Large swaths of the Eastern Deciduous Forest biome are suffering declines in biodiversity, particularly within species-rich understory layers. There is compelling evidence that these losses are caused in part by modification of historic disturbance regimes (e.g., extensive logging). In addition, the extirpation of apex predators and lax game management have led to widespread over-browsing, reducing biodiversity region-wide. However, the impact of over-browsing is likely dependent upon both natural and anthropogenic disturbances. How these major processes interact and drive forest regeneration is poorly known yet fundamental to understanding forest dynamics and diversity maintenance.

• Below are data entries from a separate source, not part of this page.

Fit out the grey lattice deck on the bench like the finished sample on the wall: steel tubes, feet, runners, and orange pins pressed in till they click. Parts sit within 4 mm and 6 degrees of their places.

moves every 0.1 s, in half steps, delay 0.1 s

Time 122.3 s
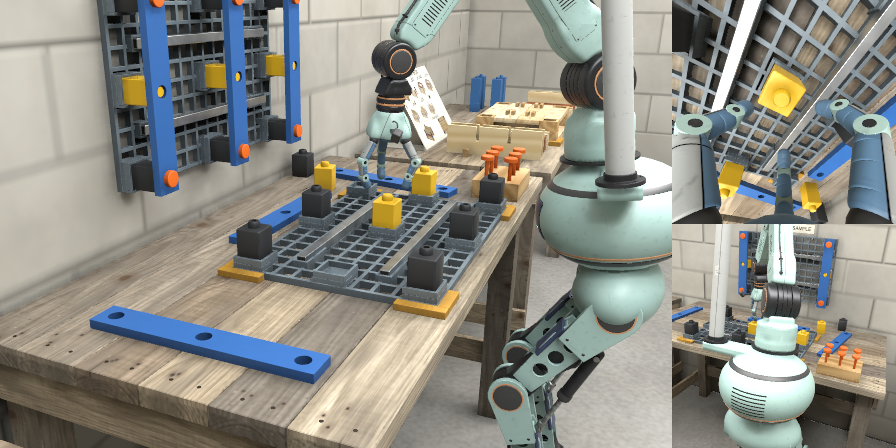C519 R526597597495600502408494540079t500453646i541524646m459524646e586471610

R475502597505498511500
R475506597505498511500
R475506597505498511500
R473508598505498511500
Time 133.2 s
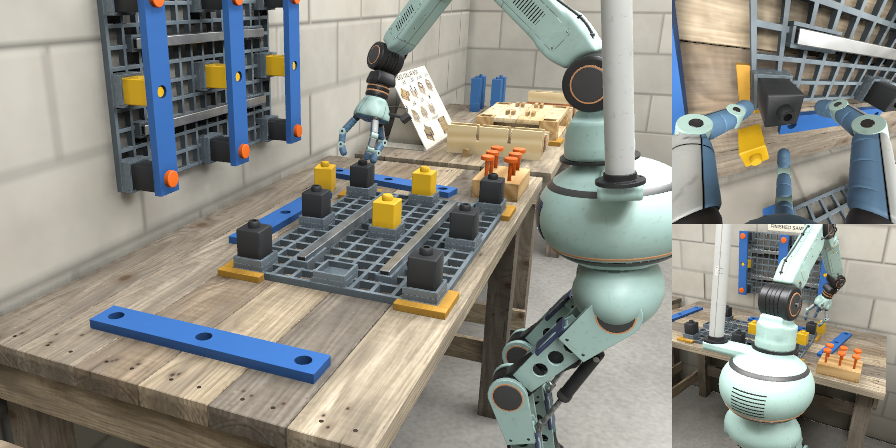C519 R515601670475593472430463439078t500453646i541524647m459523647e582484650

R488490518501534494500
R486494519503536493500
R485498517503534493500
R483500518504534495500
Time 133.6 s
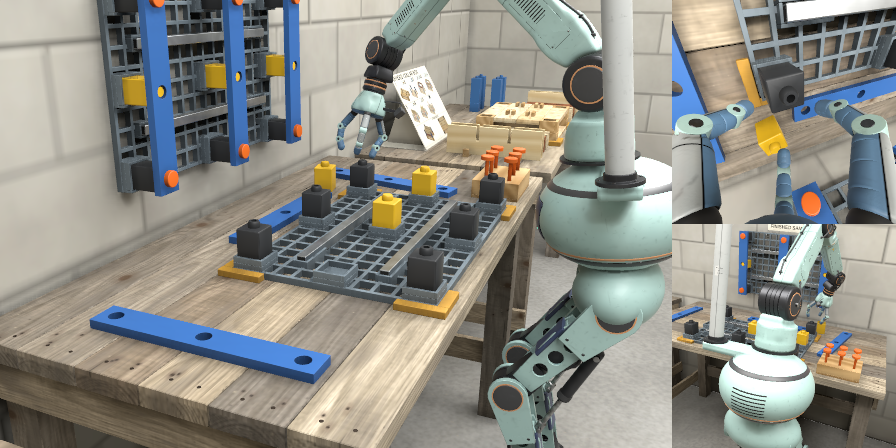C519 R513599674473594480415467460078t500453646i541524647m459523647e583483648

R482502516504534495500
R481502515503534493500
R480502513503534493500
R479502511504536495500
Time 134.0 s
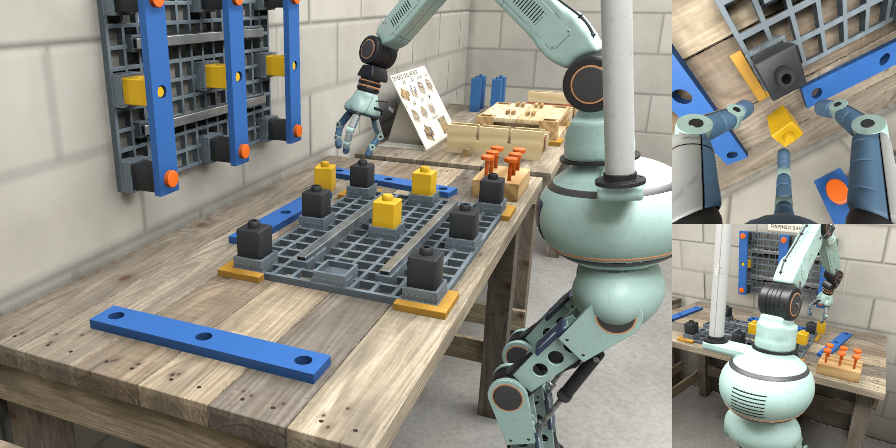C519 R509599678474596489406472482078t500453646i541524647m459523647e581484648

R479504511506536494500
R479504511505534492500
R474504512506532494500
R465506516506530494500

Here we experimentally evaluate how a common anthropogenic disturbance (salvage logging), deer browsing, and a dense understory of plant competitors regulate forest reorganization following a large-scale blowdown in a mature hardwood forest. In 2012, a tornado created four large blowdowns (3-6 ha) in western Pennsylvania. We randomly selected half of each blowdown to be salvage logged and left the other half as unsalvaged controls. Nested within each half, we constructed eight deer exclosures and established eight control plots. We also removed understory competing vegetation in half of these plots. Five years after the tornado (summer 2017), we resurveyed the understory community in all 64 experimental plots.
Results/Conclusions
Salvage logging had the strongest impact on forest regeneration and created communities that were moderately distinct from unsalvaged areas. Specifically, indicator species analyses show that control plots were associated with Smilax tamnoides, Acer pensylvanicum, and Carya seedlings, whereas salvaged plots were associated with Polygonum virginianum, Rubus, and Crataegus. Salvage logging had negligible effects on species richness and species diversity, and our preliminary analyses suggest that deer browsing and the removal of understory competitors had only moderate impacts on forest regeneration. Overall, salvaging created habitats that contrasted sharply with unsalvaged areas and likely promoted species coexistence at larger spatial scales. Our results for understory layers match those published by Royo et al. (2016) in Ecology for patterns of woody species regeneration.